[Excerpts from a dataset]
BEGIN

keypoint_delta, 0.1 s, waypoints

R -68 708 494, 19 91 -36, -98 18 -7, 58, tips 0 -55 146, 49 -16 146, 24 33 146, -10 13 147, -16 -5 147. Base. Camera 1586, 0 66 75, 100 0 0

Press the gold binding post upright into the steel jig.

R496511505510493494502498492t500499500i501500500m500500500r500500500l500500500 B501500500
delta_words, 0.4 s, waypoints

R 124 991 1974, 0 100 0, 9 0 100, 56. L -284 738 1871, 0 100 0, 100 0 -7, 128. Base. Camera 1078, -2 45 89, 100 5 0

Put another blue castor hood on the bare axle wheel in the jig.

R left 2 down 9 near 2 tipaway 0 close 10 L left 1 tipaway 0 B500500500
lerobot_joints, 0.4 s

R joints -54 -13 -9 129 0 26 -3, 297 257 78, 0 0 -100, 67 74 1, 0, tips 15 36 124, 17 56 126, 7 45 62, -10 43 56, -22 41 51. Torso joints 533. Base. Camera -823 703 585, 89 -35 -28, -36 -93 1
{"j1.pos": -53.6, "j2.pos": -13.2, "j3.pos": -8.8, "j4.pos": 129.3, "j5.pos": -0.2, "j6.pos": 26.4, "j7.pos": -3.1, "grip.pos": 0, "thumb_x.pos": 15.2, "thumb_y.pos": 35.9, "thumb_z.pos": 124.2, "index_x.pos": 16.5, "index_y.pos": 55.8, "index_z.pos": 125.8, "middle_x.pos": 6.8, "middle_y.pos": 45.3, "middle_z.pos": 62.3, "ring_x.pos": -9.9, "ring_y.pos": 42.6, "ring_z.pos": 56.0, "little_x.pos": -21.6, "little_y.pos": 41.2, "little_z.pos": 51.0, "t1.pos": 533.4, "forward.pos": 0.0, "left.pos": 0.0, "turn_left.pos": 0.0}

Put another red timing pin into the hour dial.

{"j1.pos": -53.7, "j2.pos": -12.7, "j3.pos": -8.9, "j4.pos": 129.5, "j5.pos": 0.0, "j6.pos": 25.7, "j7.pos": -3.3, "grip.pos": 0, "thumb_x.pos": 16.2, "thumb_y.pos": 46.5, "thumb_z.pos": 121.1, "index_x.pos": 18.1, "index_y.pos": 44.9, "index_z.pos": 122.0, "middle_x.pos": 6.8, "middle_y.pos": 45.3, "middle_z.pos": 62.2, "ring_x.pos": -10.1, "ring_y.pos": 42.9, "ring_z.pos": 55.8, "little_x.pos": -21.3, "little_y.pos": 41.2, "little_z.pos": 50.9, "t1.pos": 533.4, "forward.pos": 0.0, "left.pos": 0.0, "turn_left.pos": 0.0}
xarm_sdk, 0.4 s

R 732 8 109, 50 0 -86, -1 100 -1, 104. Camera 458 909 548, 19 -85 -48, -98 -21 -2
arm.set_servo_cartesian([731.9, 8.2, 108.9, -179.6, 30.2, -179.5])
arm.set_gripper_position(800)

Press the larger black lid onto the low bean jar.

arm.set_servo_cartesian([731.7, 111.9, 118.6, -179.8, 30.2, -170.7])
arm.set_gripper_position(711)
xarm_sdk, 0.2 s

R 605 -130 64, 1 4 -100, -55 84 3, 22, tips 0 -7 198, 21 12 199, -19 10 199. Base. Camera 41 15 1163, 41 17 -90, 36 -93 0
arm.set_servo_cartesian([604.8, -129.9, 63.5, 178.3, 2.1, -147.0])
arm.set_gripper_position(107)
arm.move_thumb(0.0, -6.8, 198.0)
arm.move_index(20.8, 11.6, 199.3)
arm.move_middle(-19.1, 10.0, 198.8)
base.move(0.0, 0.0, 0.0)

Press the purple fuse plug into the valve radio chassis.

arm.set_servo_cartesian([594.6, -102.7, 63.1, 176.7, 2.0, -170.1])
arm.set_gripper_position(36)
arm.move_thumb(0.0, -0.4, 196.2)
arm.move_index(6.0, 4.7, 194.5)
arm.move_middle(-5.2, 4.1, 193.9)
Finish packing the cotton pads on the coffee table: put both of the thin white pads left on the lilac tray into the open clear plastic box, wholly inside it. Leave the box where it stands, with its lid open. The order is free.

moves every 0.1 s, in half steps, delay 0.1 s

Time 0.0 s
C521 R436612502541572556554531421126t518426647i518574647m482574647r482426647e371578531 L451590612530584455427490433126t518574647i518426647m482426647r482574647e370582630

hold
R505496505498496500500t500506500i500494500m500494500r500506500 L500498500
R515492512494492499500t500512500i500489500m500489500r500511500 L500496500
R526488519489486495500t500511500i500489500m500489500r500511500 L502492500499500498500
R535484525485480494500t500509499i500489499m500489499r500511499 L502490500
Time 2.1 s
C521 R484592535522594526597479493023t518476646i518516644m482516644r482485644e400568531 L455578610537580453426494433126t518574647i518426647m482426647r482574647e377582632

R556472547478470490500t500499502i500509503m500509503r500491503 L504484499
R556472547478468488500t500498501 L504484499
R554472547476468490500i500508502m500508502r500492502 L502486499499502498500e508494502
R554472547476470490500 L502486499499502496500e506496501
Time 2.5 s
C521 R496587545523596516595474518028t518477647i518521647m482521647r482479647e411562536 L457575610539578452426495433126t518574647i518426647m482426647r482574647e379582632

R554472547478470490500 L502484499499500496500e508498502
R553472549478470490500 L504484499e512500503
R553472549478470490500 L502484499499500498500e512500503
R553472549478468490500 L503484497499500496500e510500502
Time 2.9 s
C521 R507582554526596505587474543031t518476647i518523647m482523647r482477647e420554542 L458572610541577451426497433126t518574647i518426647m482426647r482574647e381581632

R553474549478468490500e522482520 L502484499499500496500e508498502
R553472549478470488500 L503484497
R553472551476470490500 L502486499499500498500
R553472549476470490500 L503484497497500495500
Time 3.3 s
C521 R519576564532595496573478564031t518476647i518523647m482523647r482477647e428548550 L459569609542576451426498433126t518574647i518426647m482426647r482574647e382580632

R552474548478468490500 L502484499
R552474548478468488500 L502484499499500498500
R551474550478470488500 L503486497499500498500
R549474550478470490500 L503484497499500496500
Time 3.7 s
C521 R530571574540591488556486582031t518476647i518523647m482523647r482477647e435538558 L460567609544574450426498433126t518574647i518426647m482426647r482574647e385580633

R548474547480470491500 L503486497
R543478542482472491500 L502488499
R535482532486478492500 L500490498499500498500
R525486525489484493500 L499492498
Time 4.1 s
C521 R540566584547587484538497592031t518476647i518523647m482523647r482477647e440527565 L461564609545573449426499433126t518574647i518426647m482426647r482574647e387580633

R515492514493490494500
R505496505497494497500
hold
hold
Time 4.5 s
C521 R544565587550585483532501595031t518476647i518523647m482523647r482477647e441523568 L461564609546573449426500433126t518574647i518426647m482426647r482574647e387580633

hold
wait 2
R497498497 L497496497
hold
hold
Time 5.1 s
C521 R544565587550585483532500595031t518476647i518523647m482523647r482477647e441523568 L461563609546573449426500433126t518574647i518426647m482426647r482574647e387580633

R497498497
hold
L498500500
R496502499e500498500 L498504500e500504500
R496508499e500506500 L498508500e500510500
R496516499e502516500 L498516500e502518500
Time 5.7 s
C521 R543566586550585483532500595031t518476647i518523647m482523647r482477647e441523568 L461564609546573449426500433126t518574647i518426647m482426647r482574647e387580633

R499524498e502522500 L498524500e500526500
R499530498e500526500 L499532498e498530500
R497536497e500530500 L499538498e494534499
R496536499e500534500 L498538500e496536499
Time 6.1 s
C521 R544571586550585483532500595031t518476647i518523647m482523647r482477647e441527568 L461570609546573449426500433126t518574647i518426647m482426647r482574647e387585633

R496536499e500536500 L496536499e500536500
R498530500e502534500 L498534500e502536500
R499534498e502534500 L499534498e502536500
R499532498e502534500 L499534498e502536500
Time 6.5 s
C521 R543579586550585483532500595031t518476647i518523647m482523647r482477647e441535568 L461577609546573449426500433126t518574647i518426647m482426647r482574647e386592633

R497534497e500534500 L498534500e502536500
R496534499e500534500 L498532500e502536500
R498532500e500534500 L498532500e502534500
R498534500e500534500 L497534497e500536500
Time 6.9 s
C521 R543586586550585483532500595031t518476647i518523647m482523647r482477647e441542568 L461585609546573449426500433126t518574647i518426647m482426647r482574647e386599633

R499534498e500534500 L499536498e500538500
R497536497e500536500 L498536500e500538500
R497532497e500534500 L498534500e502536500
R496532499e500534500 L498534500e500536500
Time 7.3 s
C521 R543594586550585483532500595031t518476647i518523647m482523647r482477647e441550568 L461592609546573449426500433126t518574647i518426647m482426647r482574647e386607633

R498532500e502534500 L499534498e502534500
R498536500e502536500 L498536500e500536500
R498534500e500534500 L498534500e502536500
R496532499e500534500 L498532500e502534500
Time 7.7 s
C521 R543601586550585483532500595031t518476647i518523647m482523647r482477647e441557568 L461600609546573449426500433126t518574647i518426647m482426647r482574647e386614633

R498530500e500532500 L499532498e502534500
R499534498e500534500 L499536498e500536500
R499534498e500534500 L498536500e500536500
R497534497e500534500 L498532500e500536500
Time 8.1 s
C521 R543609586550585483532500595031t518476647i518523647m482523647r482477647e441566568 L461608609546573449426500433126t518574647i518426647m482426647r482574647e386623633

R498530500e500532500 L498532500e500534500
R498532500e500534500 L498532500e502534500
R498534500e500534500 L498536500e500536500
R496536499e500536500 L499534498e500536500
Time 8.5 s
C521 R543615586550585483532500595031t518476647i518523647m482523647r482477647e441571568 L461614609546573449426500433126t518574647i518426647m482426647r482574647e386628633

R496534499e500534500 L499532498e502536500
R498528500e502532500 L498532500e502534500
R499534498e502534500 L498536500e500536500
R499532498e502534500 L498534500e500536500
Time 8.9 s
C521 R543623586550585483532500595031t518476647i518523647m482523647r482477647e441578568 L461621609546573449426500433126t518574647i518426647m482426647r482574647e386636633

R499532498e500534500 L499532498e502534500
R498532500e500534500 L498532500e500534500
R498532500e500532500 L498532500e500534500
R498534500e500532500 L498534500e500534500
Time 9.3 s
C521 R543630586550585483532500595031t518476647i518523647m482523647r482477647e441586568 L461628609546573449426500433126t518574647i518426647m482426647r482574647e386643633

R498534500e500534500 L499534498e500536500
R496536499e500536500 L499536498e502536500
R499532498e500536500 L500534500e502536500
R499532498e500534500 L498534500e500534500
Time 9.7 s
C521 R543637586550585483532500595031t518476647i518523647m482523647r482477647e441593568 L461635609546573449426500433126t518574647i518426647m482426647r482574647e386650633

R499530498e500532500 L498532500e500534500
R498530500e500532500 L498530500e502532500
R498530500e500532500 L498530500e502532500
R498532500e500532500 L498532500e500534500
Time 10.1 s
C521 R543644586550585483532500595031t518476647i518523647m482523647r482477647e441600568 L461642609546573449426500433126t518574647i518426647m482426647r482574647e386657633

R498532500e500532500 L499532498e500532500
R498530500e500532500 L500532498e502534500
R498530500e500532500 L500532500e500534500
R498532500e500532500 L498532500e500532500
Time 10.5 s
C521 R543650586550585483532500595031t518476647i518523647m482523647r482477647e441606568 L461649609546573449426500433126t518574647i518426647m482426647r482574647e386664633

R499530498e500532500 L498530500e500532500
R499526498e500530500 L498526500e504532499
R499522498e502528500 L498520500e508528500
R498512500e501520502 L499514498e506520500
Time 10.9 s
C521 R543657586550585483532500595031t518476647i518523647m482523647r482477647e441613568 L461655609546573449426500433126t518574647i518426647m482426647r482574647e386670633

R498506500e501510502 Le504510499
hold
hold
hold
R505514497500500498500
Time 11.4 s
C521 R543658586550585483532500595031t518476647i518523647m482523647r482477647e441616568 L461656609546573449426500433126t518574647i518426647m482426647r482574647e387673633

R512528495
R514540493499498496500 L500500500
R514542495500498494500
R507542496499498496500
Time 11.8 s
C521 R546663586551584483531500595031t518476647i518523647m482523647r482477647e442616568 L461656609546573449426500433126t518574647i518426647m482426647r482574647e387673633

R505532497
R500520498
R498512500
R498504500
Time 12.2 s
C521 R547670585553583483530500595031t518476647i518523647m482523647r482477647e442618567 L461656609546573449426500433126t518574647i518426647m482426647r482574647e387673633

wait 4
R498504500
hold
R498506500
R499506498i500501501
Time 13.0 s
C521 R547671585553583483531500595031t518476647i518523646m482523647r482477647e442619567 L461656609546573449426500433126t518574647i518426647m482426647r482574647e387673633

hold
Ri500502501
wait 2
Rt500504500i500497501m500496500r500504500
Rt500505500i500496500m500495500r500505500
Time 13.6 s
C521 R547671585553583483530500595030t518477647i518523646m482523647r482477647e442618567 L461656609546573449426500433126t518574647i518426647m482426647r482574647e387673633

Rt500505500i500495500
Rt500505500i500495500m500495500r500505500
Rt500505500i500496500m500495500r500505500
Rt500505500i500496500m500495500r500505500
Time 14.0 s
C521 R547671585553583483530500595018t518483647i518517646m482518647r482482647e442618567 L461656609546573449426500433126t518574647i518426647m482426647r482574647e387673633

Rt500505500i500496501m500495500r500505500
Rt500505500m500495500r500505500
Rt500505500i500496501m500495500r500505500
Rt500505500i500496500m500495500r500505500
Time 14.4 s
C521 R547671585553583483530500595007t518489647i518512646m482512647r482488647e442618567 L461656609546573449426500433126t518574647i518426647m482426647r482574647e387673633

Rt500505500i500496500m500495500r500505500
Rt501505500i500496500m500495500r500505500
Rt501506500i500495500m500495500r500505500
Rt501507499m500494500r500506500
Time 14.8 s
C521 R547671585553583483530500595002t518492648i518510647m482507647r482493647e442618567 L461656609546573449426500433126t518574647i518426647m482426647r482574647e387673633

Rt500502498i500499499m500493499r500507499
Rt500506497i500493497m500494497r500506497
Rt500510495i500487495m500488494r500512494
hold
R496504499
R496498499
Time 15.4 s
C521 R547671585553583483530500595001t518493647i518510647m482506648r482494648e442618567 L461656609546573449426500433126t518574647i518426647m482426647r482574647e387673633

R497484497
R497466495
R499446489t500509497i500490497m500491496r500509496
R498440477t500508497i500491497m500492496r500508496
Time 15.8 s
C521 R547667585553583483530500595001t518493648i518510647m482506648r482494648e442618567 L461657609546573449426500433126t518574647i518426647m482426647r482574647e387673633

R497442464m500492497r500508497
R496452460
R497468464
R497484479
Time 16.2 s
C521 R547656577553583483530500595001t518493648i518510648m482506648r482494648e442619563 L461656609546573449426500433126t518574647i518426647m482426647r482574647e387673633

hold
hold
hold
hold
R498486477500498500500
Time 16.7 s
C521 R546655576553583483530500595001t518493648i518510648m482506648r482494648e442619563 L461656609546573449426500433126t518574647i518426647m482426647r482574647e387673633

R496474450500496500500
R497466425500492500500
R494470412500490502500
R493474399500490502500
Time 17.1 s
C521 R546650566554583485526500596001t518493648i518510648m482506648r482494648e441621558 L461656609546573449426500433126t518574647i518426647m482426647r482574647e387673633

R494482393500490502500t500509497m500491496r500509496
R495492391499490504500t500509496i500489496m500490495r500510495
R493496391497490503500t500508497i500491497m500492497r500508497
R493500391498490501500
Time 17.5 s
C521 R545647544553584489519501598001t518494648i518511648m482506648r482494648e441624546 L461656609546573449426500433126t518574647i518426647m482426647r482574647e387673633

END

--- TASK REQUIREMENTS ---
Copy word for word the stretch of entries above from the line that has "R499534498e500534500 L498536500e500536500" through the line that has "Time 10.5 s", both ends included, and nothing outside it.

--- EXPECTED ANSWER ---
R499534498e500534500 L498536500e500536500
R497534497e500534500 L498532500e500536500
Time 8.1 s
C521 R543609586550585483532500595031t518476647i518523647m482523647r482477647e441566568 L461608609546573449426500433126t518574647i518426647m482426647r482574647e386623633

R498530500e500532500 L498532500e500534500
R498532500e500534500 L498532500e502534500
R498534500e500534500 L498536500e500536500
R496536499e500536500 L499534498e500536500
Time 8.5 s
C521 R543615586550585483532500595031t518476647i518523647m482523647r482477647e441571568 L461614609546573449426500433126t518574647i518426647m482426647r482574647e386628633

R496534499e500534500 L499532498e502536500
R498528500e502532500 L498532500e502534500
R499534498e502534500 L498536500e500536500
R499532498e502534500 L498534500e500536500
Time 8.9 s
C521 R543623586550585483532500595031t518476647i518523647m482523647r482477647e441578568 L461621609546573449426500433126t518574647i518426647m482426647r482574647e386636633

R499532498e500534500 L499532498e502534500
R498532500e500534500 L498532500e500534500
R498532500e500532500 L498532500e500534500
R498534500e500532500 L498534500e500534500
Time 9.3 s
C521 R543630586550585483532500595031t518476647i518523647m482523647r482477647e441586568 L461628609546573449426500433126t518574647i518426647m482426647r482574647e386643633

R498534500e500534500 L499534498e500536500
R496536499e500536500 L499536498e502536500
R499532498e500536500 L500534500e502536500
R499532498e500534500 L498534500e500534500
Time 9.7 s
C521 R543637586550585483532500595031t518476647i518523647m482523647r482477647e441593568 L461635609546573449426500433126t518574647i518426647m482426647r482574647e386650633

R499530498e500532500 L498532500e500534500
R498530500e500532500 L498530500e502532500
R498530500e500532500 L498530500e502532500
R498532500e500532500 L498532500e500534500
Time 10.1 s
C521 R543644586550585483532500595031t518476647i518523647m482523647r482477647e441600568 L461642609546573449426500433126t518574647i518426647m482426647r482574647e386657633

R498532500e500532500 L499532498e500532500
R498530500e500532500 L500532498e502534500
R498530500e500532500 L500532500e500534500
R498532500e500532500 L498532500e500532500
Time 10.5 s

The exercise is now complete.